CVXPY
Although this project is similar to and named the same as CVXPY, this version is a total rewrite and is incompatible with the old one.
What is CVXPY?
CVXPY is a Python-embedded modeling language for optimization problems. CVXPY allows you to express your problem in a natural way. It automatically transforms the problem into standard form, calls a solver, and unpacks the results.
For example, the following code solves a least-squares problem where the variable is constrained by lower and upper bounds:
import cvxpy as cp
import cvxopt
# Problem data.
m = 30
n = 20
A = cvxopt.normal(m,n)
b = cvxopt.normal(m)
# Construct the problem.
x = cp.Variable(n)
objective = cp.Minimize(sum(cp.square(A*x - b)))

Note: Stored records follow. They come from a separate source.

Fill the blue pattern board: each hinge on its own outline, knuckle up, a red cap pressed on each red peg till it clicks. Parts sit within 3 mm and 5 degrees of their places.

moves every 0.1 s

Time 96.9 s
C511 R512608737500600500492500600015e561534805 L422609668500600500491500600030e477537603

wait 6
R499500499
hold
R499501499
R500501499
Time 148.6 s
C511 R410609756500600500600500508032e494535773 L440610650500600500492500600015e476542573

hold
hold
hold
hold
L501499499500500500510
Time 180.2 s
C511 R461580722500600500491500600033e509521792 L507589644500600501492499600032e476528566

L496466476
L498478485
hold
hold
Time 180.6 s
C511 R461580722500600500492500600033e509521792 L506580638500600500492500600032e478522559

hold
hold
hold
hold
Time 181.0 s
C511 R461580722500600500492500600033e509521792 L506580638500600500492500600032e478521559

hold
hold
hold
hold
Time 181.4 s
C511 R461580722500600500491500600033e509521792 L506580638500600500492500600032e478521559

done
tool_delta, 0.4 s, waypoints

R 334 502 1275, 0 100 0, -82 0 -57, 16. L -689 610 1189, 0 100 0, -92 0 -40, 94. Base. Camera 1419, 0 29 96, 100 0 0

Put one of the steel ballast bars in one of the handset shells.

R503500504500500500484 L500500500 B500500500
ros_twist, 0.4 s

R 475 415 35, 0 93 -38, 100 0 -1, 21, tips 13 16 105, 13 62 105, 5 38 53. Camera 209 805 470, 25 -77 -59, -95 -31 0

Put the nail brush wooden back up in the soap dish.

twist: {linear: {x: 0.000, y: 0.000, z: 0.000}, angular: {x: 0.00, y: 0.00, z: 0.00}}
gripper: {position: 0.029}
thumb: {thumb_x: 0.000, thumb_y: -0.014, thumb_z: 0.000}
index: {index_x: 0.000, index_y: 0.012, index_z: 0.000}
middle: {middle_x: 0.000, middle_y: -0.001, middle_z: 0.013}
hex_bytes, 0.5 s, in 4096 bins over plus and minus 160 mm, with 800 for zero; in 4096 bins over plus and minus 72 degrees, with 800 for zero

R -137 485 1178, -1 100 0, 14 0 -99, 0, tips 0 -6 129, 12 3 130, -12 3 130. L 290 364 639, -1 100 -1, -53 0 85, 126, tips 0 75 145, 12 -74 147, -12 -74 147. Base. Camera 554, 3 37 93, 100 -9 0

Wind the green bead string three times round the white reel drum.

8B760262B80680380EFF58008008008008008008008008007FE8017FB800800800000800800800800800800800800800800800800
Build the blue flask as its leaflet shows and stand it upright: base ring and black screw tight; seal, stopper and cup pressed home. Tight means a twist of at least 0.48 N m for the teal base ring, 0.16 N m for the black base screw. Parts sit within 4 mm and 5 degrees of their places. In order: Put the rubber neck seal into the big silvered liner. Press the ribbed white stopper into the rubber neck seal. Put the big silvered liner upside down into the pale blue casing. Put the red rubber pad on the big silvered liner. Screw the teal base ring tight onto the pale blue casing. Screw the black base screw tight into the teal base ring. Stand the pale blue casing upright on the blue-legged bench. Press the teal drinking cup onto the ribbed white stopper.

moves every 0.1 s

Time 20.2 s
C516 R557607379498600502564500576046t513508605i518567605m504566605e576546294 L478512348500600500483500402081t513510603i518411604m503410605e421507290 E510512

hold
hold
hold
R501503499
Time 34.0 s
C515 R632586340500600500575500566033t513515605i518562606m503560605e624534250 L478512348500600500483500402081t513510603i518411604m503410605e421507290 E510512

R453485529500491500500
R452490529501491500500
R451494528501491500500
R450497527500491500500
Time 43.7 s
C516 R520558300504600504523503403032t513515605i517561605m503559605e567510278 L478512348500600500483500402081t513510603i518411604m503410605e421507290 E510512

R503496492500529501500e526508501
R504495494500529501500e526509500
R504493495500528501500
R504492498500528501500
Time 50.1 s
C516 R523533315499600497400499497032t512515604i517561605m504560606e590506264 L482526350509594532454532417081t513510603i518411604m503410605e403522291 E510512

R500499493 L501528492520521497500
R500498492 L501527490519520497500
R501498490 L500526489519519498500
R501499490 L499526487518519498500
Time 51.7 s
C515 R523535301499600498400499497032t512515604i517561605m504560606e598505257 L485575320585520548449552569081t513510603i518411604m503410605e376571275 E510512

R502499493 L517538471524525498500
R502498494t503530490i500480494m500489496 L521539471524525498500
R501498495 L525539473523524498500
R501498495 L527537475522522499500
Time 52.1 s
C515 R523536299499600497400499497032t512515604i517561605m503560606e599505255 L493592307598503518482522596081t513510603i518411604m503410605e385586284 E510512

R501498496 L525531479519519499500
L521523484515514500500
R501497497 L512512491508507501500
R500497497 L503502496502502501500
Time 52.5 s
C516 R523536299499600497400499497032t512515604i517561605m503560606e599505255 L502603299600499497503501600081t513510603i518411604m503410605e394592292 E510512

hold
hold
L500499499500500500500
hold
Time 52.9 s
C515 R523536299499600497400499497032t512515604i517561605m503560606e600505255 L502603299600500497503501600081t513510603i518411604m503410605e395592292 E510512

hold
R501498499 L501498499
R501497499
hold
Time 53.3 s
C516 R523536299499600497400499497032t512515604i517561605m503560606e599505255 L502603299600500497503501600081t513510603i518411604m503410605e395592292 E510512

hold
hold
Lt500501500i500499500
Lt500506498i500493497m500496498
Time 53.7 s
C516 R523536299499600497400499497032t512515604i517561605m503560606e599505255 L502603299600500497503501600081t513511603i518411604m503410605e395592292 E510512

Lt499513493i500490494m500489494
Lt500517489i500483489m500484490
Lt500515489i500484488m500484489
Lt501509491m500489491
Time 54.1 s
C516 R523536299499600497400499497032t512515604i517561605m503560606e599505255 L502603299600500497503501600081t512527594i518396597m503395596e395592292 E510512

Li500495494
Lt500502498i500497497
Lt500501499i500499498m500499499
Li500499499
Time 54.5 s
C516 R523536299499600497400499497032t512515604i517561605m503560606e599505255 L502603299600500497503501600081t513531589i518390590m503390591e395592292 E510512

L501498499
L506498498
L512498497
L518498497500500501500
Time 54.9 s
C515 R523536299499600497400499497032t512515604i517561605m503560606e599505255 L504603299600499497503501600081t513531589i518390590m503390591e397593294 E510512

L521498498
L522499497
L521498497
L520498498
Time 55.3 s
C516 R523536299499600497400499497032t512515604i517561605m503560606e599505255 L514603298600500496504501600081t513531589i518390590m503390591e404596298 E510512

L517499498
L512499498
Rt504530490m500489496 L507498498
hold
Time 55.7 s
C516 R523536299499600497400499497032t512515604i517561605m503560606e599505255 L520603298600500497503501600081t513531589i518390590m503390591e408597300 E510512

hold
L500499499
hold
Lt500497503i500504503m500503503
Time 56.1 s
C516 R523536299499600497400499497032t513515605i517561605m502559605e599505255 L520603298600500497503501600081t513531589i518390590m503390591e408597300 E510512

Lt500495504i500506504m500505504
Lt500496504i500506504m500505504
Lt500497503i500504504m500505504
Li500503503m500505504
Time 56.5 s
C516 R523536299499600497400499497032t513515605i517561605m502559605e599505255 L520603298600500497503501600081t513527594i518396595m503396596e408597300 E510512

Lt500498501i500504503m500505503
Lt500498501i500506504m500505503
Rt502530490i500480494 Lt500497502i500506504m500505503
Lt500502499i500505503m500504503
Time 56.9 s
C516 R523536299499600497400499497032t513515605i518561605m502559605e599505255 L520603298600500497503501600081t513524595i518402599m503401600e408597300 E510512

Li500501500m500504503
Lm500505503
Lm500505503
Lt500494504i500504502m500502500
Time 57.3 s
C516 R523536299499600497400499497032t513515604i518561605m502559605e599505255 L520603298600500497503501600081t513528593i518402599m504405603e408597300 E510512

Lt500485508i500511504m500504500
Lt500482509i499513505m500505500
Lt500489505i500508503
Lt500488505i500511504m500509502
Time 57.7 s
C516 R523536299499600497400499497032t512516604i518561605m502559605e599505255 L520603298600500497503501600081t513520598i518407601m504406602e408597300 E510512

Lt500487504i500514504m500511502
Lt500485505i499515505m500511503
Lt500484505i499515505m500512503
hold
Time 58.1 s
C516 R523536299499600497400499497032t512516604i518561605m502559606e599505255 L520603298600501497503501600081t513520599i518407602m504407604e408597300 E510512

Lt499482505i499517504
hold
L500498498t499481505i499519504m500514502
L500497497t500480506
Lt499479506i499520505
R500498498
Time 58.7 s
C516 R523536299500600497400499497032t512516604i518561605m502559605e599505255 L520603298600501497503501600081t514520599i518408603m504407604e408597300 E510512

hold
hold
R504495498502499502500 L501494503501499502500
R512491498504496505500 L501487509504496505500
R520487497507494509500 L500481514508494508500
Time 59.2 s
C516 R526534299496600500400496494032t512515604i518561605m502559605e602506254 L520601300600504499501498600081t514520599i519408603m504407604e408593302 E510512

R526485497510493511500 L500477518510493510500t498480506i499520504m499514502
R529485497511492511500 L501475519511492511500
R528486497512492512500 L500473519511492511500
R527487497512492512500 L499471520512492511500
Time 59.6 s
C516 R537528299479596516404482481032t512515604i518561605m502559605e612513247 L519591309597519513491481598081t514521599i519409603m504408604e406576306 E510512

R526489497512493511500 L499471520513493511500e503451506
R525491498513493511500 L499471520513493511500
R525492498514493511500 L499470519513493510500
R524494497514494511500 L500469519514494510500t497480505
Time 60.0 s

constraints = [0 <= x, x <= 1]
p = cp.Problem(objective, constraints)
# The optimal objective is returned by p.solve().
result = p.solve()
# The optimal value for x is stored in x.value.
print x.value
# The optimal Lagrange multiplier for a constraint
# is stored in constraint.dual_value.
print constraints[0].dual_value
Prerequisites
CVXPY requires:
- Python 2.7
- setuptools >= 1.4
- CVXOPT >= 1.1.6
- ECOS >= 1.0.3
- NumPy >= 1.7.1
- SciPy >= 0.13.2
To run the unit tests, you additionally need Nose.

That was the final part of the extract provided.